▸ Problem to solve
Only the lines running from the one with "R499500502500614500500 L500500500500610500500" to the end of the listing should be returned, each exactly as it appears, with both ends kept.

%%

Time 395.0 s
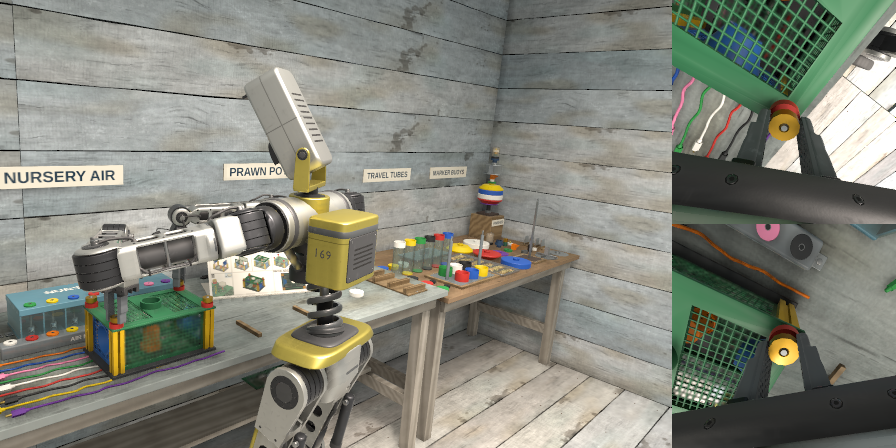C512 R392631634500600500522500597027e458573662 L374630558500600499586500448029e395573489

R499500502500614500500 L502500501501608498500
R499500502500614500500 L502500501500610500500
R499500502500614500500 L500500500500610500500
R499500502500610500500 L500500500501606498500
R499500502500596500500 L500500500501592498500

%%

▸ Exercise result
R499500502500614500500 L500500500500610500500
R499500502500610500500 L500500500501606498500
R499500502500596500500 L500500500501592498500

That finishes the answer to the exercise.